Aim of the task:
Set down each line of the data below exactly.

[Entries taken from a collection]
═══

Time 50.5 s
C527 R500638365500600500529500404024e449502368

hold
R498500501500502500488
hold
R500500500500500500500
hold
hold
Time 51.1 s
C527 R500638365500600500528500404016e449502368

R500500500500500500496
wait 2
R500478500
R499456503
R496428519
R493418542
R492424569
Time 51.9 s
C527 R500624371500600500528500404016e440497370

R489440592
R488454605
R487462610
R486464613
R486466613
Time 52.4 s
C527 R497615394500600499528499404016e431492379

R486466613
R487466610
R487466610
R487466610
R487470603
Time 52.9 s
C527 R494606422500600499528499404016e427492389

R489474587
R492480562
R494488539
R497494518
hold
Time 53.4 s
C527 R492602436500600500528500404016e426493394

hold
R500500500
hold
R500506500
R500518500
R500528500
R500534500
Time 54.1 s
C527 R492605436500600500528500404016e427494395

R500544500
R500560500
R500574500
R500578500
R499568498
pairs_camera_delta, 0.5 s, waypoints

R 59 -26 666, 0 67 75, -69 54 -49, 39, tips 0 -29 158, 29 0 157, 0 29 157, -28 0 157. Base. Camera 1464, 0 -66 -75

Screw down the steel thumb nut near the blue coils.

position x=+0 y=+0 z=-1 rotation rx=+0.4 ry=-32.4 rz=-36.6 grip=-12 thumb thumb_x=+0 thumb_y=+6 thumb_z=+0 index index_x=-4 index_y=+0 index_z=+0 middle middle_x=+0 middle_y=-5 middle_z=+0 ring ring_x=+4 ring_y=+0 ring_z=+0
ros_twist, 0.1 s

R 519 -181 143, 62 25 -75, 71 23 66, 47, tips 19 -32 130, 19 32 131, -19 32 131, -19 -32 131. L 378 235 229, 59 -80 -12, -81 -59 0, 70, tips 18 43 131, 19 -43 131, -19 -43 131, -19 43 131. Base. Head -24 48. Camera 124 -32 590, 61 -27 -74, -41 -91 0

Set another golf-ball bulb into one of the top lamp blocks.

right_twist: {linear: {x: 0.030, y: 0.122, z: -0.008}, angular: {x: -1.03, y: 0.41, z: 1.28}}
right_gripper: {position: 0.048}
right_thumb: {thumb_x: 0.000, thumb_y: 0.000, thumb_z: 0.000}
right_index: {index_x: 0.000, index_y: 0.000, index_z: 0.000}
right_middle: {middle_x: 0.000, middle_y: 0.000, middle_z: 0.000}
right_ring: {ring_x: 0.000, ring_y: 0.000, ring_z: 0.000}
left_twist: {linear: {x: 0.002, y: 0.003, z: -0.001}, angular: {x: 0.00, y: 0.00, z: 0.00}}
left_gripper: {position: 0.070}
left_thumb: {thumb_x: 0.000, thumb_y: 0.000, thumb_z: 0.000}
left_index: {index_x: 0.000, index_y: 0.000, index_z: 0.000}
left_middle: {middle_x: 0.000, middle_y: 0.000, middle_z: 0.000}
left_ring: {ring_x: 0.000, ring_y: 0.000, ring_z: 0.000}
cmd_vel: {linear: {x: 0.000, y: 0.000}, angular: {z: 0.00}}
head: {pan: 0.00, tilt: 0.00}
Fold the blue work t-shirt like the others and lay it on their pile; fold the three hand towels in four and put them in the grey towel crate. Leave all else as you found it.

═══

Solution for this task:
Time 50.5 s
C527 R500638365500600500529500404024e449502368

hold
R498500501500502500488
hold
R500500500500500500500
hold
hold
Time 51.1 s
C527 R500638365500600500528500404016e449502368

R500500500500500500496
wait 2
R500478500
R499456503
R496428519
R493418542
R492424569
Time 51.9 s
C527 R500624371500600500528500404016e440497370

R489440592
R488454605
R487462610
R486464613
R486466613
Time 52.4 s
C527 R497615394500600499528499404016e431492379

R486466613
R487466610
R487466610
R487466610
R487470603
Time 52.9 s
C527 R494606422500600499528499404016e427492389

R489474587
R492480562
R494488539
R497494518
hold
Time 53.4 s
C527 R492602436500600500528500404016e426493394

hold
R500500500
hold
R500506500
R500518500
R500528500
R500534500
Time 54.1 s
C527 R492605436500600500528500404016e427494395

R500544500
R500560500
R500574500
R500578500
R499568498
pairs_camera_delta, 0.5 s, waypoints

R 59 -26 666, 0 67 75, -69 54 -49, 39, tips 0 -29 158, 29 0 157, 0 29 157, -28 0 157. Base. Camera 1464, 0 -66 -75

Screw down the steel thumb nut near the blue coils.

position x=+0 y=+0 z=-1 rotation rx=+0.4 ry=-32.4 rz=-36.6 grip=-12 thumb thumb_x=+0 thumb_y=+6 thumb_z=+0 index index_x=-4 index_y=+0 index_z=+0 middle middle_x=+0 middle_y=-5 middle_z=+0 ring ring_x=+4 ring_y=+0 ring_z=+0
ros_twist, 0.1 s

R 519 -181 143, 62 25 -75, 71 23 66, 47, tips 19 -32 130, 19 32 131, -19 32 131, -19 -32 131. L 378 235 229, 59 -80 -12, -81 -59 0, 70, tips 18 43 131, 19 -43 131, -19 -43 131, -19 43 131. Base. Head -24 48. Camera 124 -32 590, 61 -27 -74, -41 -91 0

Set another golf-ball bulb into one of the top lamp blocks.

right_twist: {linear: {x: 0.030, y: 0.122, z: -0.008}, angular: {x: -1.03, y: 0.41, z: 1.28}}
right_gripper: {position: 0.048}
right_thumb: {thumb_x: 0.000, thumb_y: 0.000, thumb_z: 0.000}
right_index: {index_x: 0.000, index_y: 0.000, index_z: 0.000}
right_middle: {middle_x: 0.000, middle_y: 0.000, middle_z: 0.000}
right_ring: {ring_x: 0.000, ring_y: 0.000, ring_z: 0.000}
left_twist: {linear: {x: 0.002, y: 0.003, z: -0.001}, angular: {x: 0.00, y: 0.00, z: 0.00}}
left_gripper: {position: 0.070}
left_thumb: {thumb_x: 0.000, thumb_y: 0.000, thumb_z: 0.000}
left_index: {index_x: 0.000, index_y: 0.000, index_z: 0.000}
left_middle: {middle_x: 0.000, middle_y: 0.000, middle_z: 0.000}
left_ring: {ring_x: 0.000, ring_y: 0.000, ring_z: 0.000}
cmd_vel: {linear: {x: 0.000, y: 0.000}, angular: {z: 0.00}}
head: {pan: 0.00, tilt: 0.00}
Fold the blue work t-shirt like the others and lay it on their pile; fold the three hand towels in four and put them in the grey towel crate. Leave all else as you found it.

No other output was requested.